空中博弈是指争夺制空权进行的军事行动,包括防空和空中格斗。在空中博弈中,控制导弹和飞行器摧毁对手的制空手段是主要的手段。随着人工智能技术的发展,导弹、飞机和无人机的控制正在愈加智能化。在未来的空中博弈问题中,基于人工智能的无人系统将成为主流。因此,人工智能的决策水平将成为空中博弈胜负的关键之一。基于深度强化学习的方法可以通过试错的方式学习高性能的决策策略。然而在面对连续动作空间问题时,深度强化学习方法的性能往往有所不足。为了提升连续动作空间的智能体性能,深度强化学习方法会选择离散化的方式进行处理。离散化方法飞行器控制时有着不精确、不稳定和不符合机械结构的问题。而连续动作空间的飞行器控制通常很难训练、效率低下并且在自博弈问题中不稳定。由此可见,如何在空中博弈问题中,基于连续动作空间的控制器设计强化学习算法仍然面对许多挑战和困难。

本文在综述当前研究现状的基础上,以深度强化学习算法为核心工具,围绕着连续动作空间中飞行器控制、多智能体强化学习方法和自博弈方法进行深入的研究。基于自模仿学习方法,对深度强化学习的探索问题进行研究,提出了基于辅助任务的导弹逆轨拦截方法。基于值分解的方法,对多智能体深度强化学习的问题进行了研究,实现了多导弹多目标的拦截。基于自博弈的方法,对零和博弈的空战问题进行了研究,实现了连续动作空间自博弈的空战智能体。论文的主要章节包含了以下的工作和贡献:

1. 针对逆轨拦截机动目标的制导律设计问题,提出了一种基于辅助任务的深度强化学习方法来解决空中博弈中含噪声和延迟的非完美信息导弹1对1导弹逆轨拦截问题。 针对噪声观测和延迟环境对特征提取学习效率的影响,通过构建以目标机动为标签的监督学习辅助任务,为智能体提供准确的特征梯度信息,从而提升智能体特征提取的学习效率。针对导弹围捕长时延迟奖励的问题,利用高斯分布的特点,在自模仿学习的基础上提出了高斯自模仿学习方法。该方法通过截断自模仿学习时对高斯分布方差的梯度,在提升智能体学习效率的同时,保持了智能体的探索性能和最终性能。通过结合高效的监督学习辅助任务和高斯自模仿学习,基于辅助任务的强化学习方法在导弹逆轨拦截问题中超越了传统的比例导引方法和针对逆轨拦截设计的角度约束方法,验证了基于深度强化学习的导弹导引律设计能力。

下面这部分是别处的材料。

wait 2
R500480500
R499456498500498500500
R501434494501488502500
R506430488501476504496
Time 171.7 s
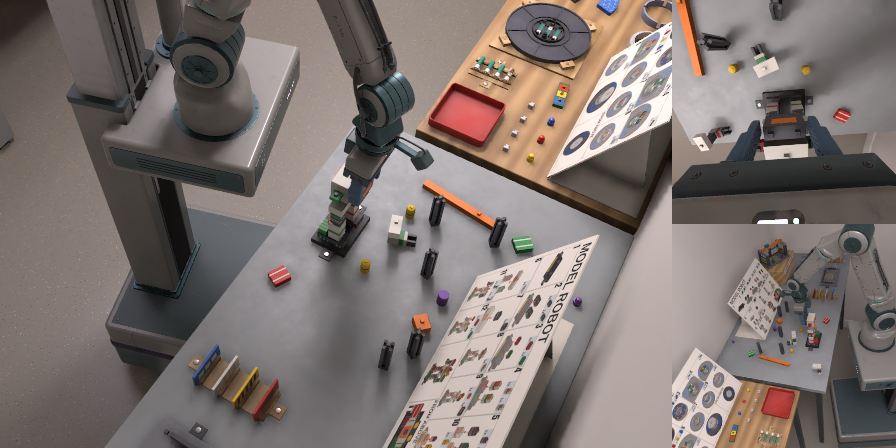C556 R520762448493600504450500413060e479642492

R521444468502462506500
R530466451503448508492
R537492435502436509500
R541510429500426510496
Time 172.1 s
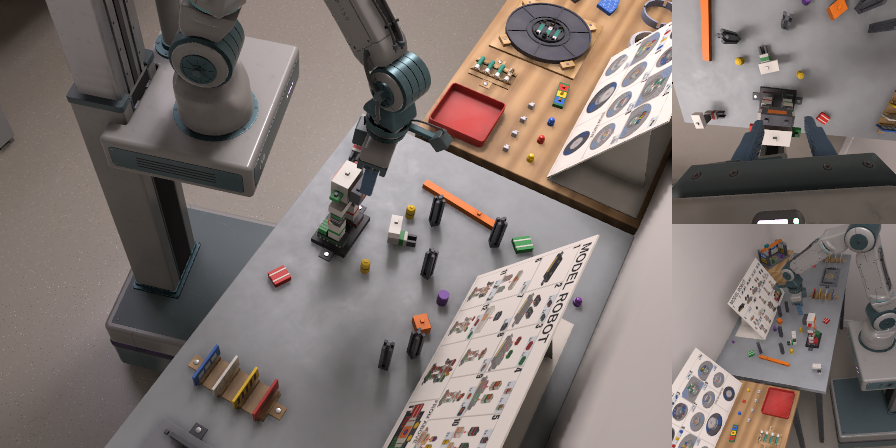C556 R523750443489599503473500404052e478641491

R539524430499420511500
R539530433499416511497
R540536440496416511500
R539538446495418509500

针对空中博弈中多导弹对多目标的围捕问题,提出基于有向图注意力网络的多智能体强化学习方法。首先,针对多导弹多目标围捕时观测可变的问题,提出了基于有向图注意力网络的特征提取方法。该网络使导弹之间建立有向的通信结构,允许导弹的观测可以在导弹之间和观测内部之间进行整合,输出分布式策略与值函数。其次,为解决多智能体策略梯度优化不稳定的问题,提出了一种基于分布式优势值函数的近端策略优化方法。 该方法通过分布式优势值函数对近端策略优化更新的步长进行约束,并在SMAC和MuJoCo环境中进行了验证。 通过设计的通信方式和优化方式,在2对1导弹围捕问题中,本方法达到了最优性能。 在多对多导弹围捕问题中,提出的方法在通信和优化方面都超越了过去的方法。最后,在5对5导弹围捕中验证了目标分配性能,在10对10导弹围捕中验证了泛化能力。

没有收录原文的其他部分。